With regard to the class of women employed we learn—

The munition workers of to-day include dressmakers, laundry workers, shop assistants, university and art students, women and girls of every social grade and of no previous wage-earning experience, also, in large numbers, wives and widows of soldiers, many married women who had retired altogether from industrial life, and many again who had never entered it. In the character of the response lies largely the secret of its industrial success, which is remarkable. The fact that women and girls of all types and ages have pressed and are pressing into industry shows a spirit of patriotism which is as finely maintained as it was quickly shown.

The prodigious efforts of war are employing energies that have never been employed before. And there is something fine in the obdurate courage and determination of women to go through with their work. The spirit of woman does not easily resist. Ah! there is the danger. It is so difficult to induce any woman to recognise the limits of her physical powers. I am certain, too, that this danger of reckless overstrain is greater in England than in many other lands where women are working, for here custom and our habits of curious prudery force a woman to treat her sexual life as if it did not exist. This is the deep root of the danger. Thus, just as I should expect, the report goes on—

Conditions of work are accepted without question and without complaint which, immediately detrimental to output, would, if continued, be ultimately disastrous to health. It is for the nation to safeguard the devotion of its workers by its foresight and watchfulness, lest irreparable harm be done to body and mind both in this generation and in the next.

The necessity of war has revived, after almost a century of disuse, the night employment of women in factories.[7] The report shows the deterioration in the health and energy of the women, due partly to overstrain from want of sleep and proper rest, but also to the difficulty the workers find in eating at night. We read—

In one factory visited at night the manager stated that fatigue prevented many of the women making the effort to go from there to the mess room, though in itself the room was attractive. In another, visited also by night, several women were lying, during the meal hour, beside their piles of heaped-up work; while others, later, were asleep beside their machines, facts which bear additional witness to the relative failure of these hours. A few women of rare physique withstand the strain sufficiently to maintain a reasonable output, but the flagging effort of the majority is not only unproductive at the moment, it has its influence also upon the subsequent output, which suffers as in a vicious circle.

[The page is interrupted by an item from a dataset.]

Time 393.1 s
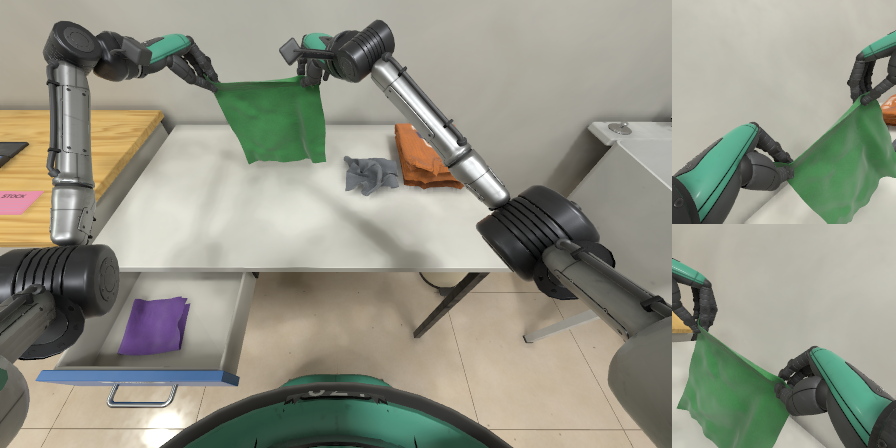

The report shows plainly the destruction that is taking place in the home life of the workers. It states—

While the urgent necessity for women’s work remains, and while the mother’s time and the time of the elder girls is largely given to the making of munitions, the home and the younger children must inevitably suffer. Where home conditions are bad, as they frequently are, where a long working day is aggravated by long hours of travelling, and where, in addition, housing accommodation is inadequate, family life is defaced beyond recognition.